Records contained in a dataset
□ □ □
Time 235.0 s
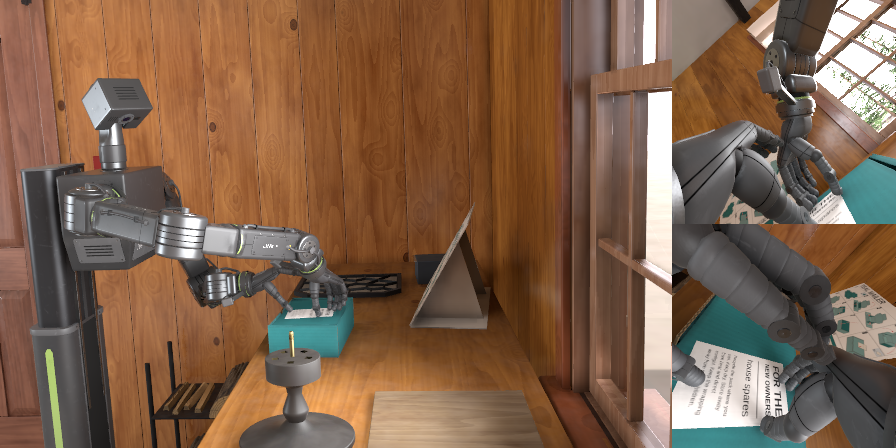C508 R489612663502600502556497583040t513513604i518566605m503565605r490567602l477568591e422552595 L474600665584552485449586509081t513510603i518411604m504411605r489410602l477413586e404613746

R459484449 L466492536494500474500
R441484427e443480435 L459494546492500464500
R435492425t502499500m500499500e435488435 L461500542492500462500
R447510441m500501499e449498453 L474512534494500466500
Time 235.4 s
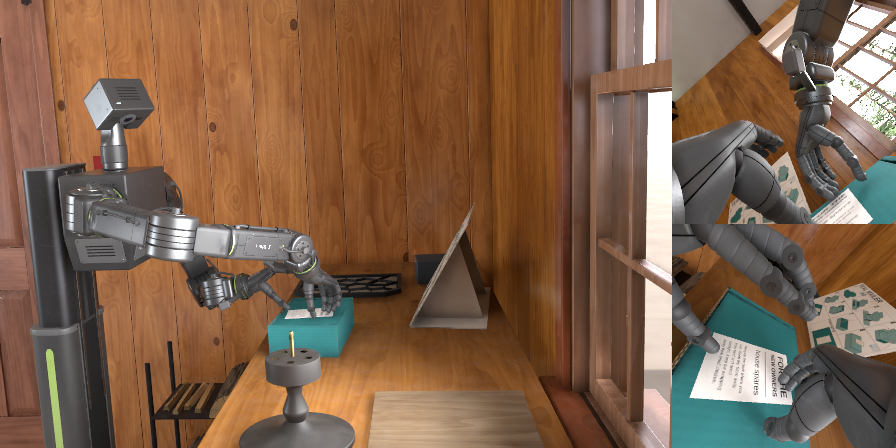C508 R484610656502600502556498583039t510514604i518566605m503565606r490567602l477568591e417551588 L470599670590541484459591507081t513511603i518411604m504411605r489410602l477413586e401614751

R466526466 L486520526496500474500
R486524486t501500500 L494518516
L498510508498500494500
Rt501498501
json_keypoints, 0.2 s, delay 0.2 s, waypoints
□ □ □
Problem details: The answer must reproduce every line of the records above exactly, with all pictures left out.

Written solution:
Time 235.0 s
C508 R489612663502600502556497583040t513513604i518566605m503565605r490567602l477568591e422552595 L474600665584552485449586509081t513510603i518411604m504411605r489410602l477413586e404613746

R459484449 L466492536494500474500
R441484427e443480435 L459494546492500464500
R435492425t502499500m500499500e435488435 L461500542492500462500
R447510441m500501499e449498453 L474512534494500466500
Time 235.4 s
C508 R484610656502600502556498583039t510514604i518566605m503565606r490567602l477568591e417551588 L470599670590541484459591507081t513511603i518411604m504411605r489410602l477413586e401614751

R466526466 L486520526496500474500
R486524486t501500500 L494518516
L498510508498500494500
Rt501498501
json_keypoints, 0.2 s, delay 0.2 s, waypoints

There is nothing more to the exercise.